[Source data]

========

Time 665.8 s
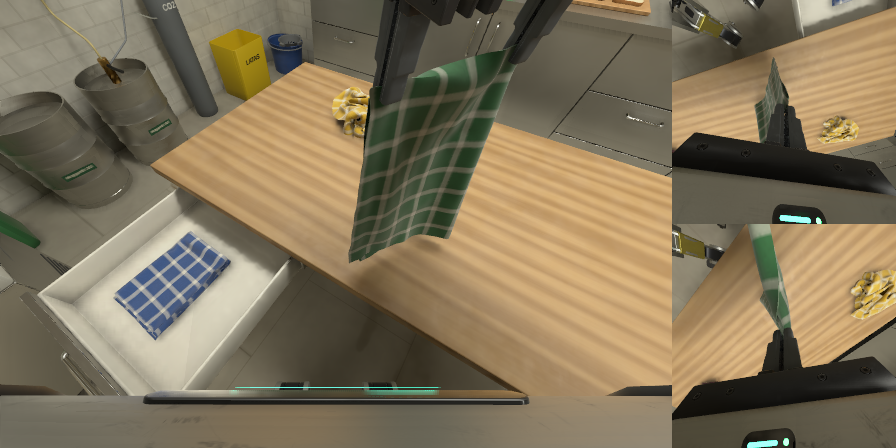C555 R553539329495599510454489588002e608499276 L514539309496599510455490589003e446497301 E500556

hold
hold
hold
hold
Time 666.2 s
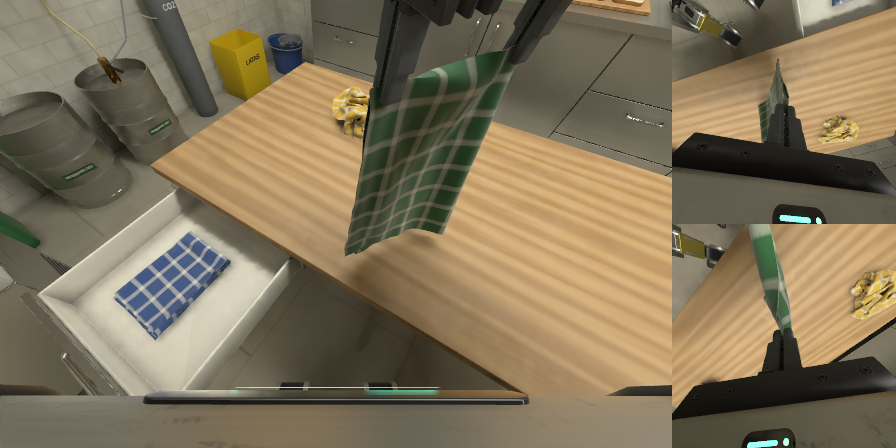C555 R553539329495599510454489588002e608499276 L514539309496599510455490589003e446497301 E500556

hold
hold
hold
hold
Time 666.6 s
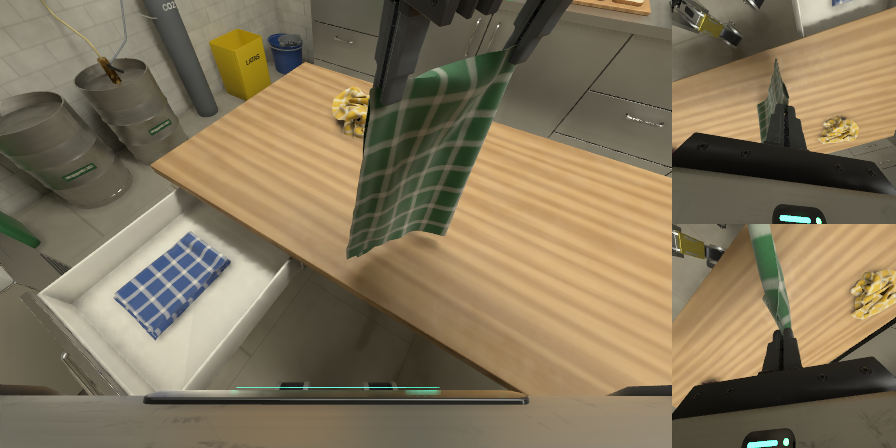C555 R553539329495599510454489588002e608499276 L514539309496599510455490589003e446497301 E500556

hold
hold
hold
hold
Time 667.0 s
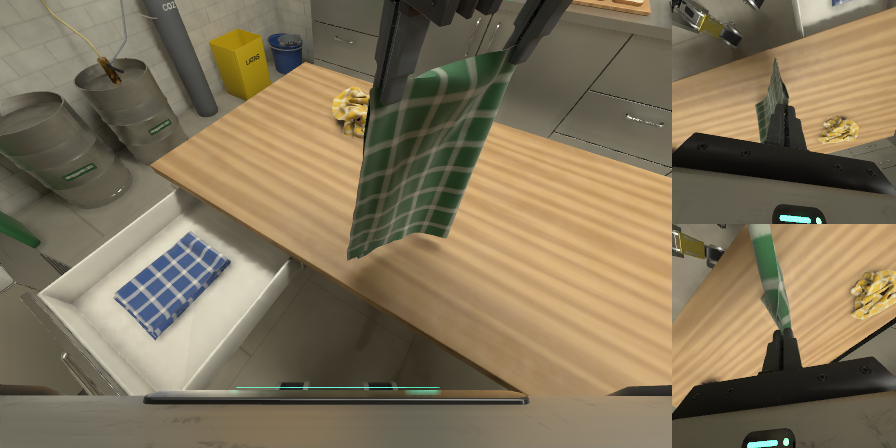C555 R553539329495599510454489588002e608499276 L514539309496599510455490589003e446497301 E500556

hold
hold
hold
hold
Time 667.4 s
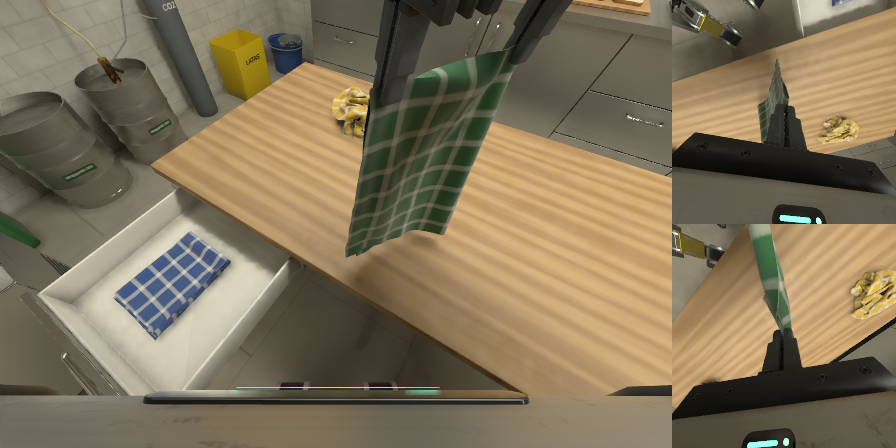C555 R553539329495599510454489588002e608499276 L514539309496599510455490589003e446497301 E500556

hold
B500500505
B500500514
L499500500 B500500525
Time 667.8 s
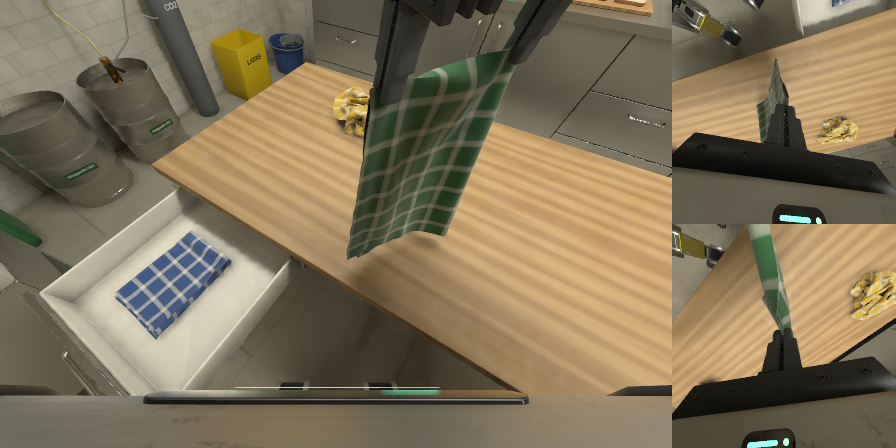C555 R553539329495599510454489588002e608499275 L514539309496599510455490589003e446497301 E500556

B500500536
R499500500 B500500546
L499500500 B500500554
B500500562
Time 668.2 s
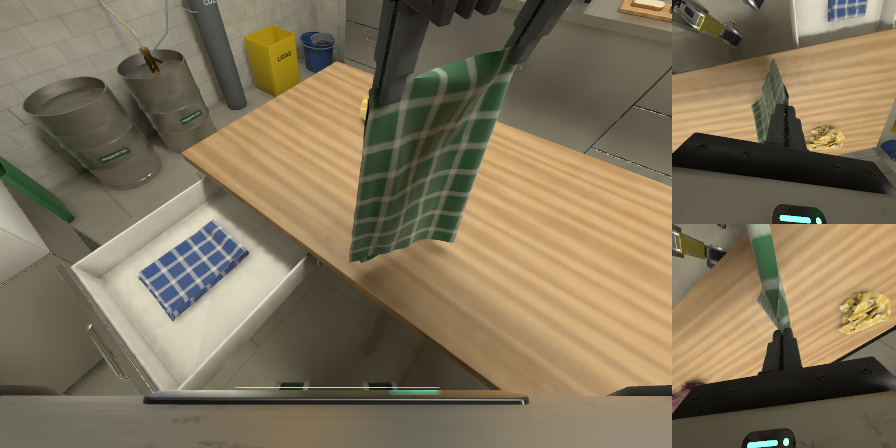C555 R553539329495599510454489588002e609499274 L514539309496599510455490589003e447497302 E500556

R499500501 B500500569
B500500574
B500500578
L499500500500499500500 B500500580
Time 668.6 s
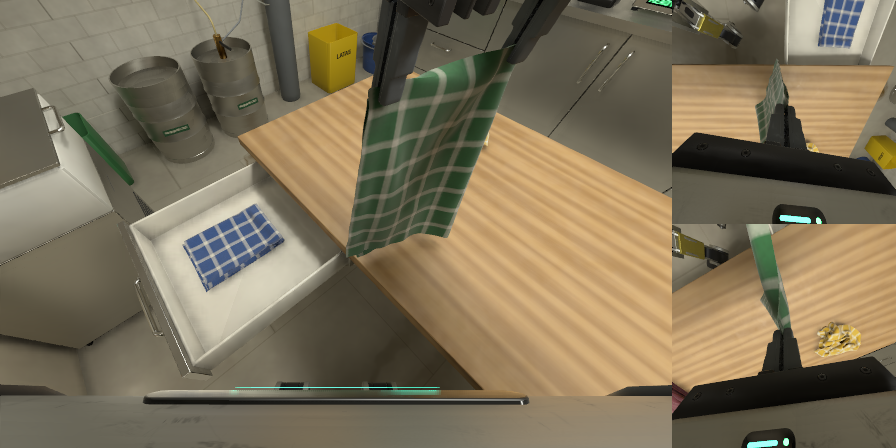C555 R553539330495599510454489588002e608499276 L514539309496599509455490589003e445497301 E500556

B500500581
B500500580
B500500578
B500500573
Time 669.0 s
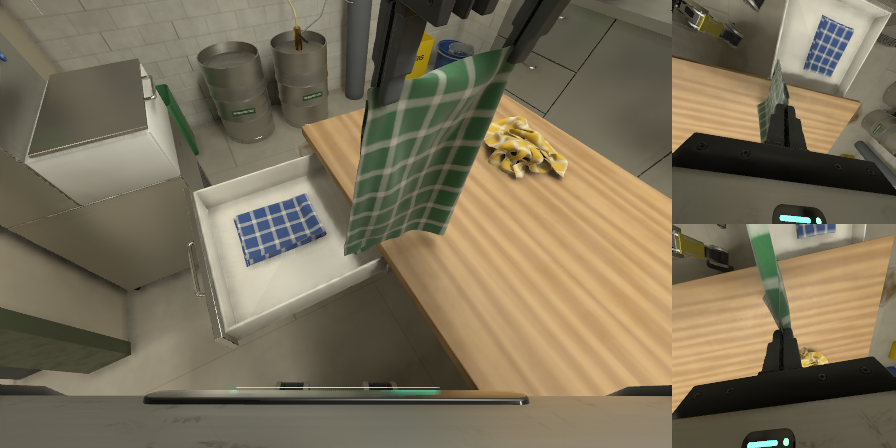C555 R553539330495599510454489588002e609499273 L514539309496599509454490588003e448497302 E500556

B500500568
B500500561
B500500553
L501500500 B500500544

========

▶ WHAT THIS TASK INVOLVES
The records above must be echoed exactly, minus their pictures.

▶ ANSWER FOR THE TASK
Time 665.8 s
C555 R553539329495599510454489588002e608499276 L514539309496599510455490589003e446497301 E500556

hold
hold
hold
hold
Time 666.2 s
C555 R553539329495599510454489588002e608499276 L514539309496599510455490589003e446497301 E500556

hold
hold
hold
hold
Time 666.6 s
C555 R553539329495599510454489588002e608499276 L514539309496599510455490589003e446497301 E500556

hold
hold
hold
hold
Time 667.0 s
C555 R553539329495599510454489588002e608499276 L514539309496599510455490589003e446497301 E500556

hold
hold
hold
hold
Time 667.4 s
C555 R553539329495599510454489588002e608499276 L514539309496599510455490589003e446497301 E500556

hold
B500500505
B500500514
L499500500 B500500525
Time 667.8 s
C555 R553539329495599510454489588002e608499275 L514539309496599510455490589003e446497301 E500556

B500500536
R499500500 B500500546
L499500500 B500500554
B500500562
Time 668.2 s
C555 R553539329495599510454489588002e609499274 L514539309496599510455490589003e447497302 E500556

R499500501 B500500569
B500500574
B500500578
L499500500500499500500 B500500580
Time 668.6 s
C555 R553539330495599510454489588002e608499276 L514539309496599509455490589003e445497301 E500556

B500500581
B500500580
B500500578
B500500573
Time 669.0 s
C555 R553539330495599510454489588002e609499273 L514539309496599509454490588003e448497302 E500556

B500500568
B500500561
B500500553
L501500500 B500500544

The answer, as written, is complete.